Here, packets are not transmitted to the \(Child\) nodes leading to an issue of missing packets or loss of packets. To resolve this, a different transmission route is selected by the node such that the anomalies reach a threshold value. At this time, the \(Child\) node sends the packet to the node which is responded to by an acknowledge packet. The change in the path is decided by the \(Parent\) node when the threshold value is reached when the queue is full by 95% of packets. Further, observed data is aggregated through the below equation

$$A_\vartheta^o=\sum_{l\;belongs\;to\;X_o}A_l^o$$

(5)

Further, \({A}^{o}=[{A}_{1}^{o}, {A}_{2}^{o}, {A}_{3}^{o},\dots ..,{A}_{l}^{o}]\) belongs to \({U}^{Q}\) which denotes the data packet observed consensus is leveraged and aggregated data is given as

$${V}_{o}({W}_{o})=Q {\left({\sum }_{l=1}^{Q}{Q}_{l}\right)}^{-1}$$

(6)

4 Performance evaluation

The application of IoT has brought unprecedented convenience for human beings; however, attackers might use configuration vulnerabilities of the device to control the services, steal the data, hijack devices, and illegally operates the device. Moreover, these restrictions have not only led to major security risks but also possesses a major challenge to infrastructure service. Moreover, these issues can be solved by finding any abnormal behavior like anomaly detection that can detect any malicious activity with the data packets. Moreover, model simulation is carried out using the sensoria simulator.

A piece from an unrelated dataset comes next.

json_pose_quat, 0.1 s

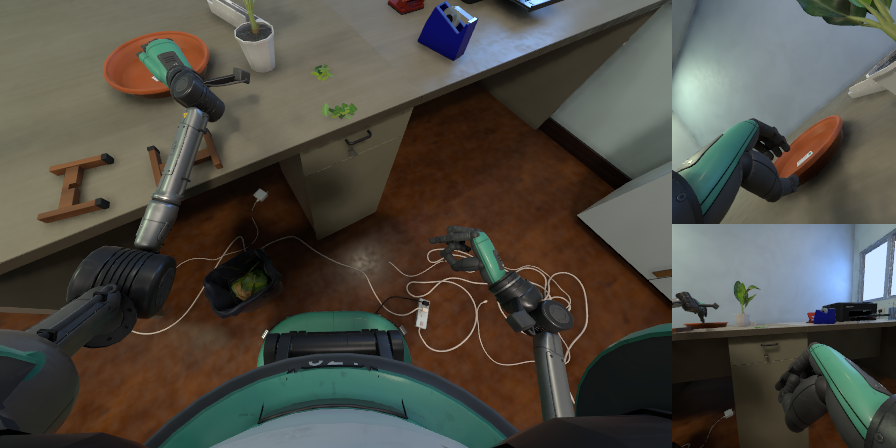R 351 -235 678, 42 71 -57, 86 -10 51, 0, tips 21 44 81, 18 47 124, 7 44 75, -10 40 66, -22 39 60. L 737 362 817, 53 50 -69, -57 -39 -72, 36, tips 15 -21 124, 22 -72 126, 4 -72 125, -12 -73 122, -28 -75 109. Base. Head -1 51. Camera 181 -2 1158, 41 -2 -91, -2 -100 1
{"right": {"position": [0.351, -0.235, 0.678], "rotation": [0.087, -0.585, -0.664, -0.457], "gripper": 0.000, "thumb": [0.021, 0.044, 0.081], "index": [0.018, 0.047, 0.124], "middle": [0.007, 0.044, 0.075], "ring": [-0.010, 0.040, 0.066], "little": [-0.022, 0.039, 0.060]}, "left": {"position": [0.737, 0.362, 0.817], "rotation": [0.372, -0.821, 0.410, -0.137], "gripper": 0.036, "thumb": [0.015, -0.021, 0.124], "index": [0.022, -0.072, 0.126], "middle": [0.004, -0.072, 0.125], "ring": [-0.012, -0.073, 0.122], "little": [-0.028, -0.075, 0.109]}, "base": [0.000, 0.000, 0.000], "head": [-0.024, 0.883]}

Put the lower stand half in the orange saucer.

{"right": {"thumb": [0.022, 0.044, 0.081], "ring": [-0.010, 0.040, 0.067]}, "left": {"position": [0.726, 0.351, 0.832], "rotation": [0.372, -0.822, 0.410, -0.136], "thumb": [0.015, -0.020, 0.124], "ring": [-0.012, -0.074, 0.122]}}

System configuration includes the 2 TB of the hard disk along with 8 GB of RAM packed with 2 GB graphics; performance evaluation includes anomaly detection by inducing the different compromised nodes. Evaluation is carried out on anomaly detection; further evaluation is carried out by comparing several anomalies detected.

4.1 Energy utilization

Figure 3 shows the energy utilization of the proposed model by varying the number of different malicious Nodes concerning anomaly; in the case of 5, 10, and 15 malicious nodes, energy utilization by the CSAD model is 3.63, 3.58, and 3.53 millijoule (mJ) respectively. Through the below figure it is observed that with an increase in malicious nodes, energy utilization is optimal.

Fig. 3

Energy utilization

4.2 Anomaly detection

In general, anomaly shows the abnormal behavior of the sensor; evaluation is carried out considering the different malicious nodes as 5, 10, and 15 nodes. Figure 4 shows the anomaly packet detected for several malicious nodes induced is five; here the sensed range is 25 to 30, and anything above that is considered as the anomaly.

Fig. 4

5 Malicious nodes

Similarly, Fig. 5 shows the anomaly detected for 10 malicious nodes; it is observed that with an increase in the number of malicious programs, there is an increase in the number of anomalies.

Fig. 5

10 Malicious nodes

Figure 6 shows the anomaly detected for 100 nodes where 15 nodes are induced as malicious nodes.

Fig. 6

15 Malicious nodes

4.3 Correct packet identification and misidentification

Anomaly detection is an essential process concerning security; however, due to various reasons mentioned earlier, there is the possibility of detection of the normal data as the anomaly, which is another major concern. In this section, a comparison of existing and proposed protocols is carried out to analyze the number of correct identification of anomaly and normal data.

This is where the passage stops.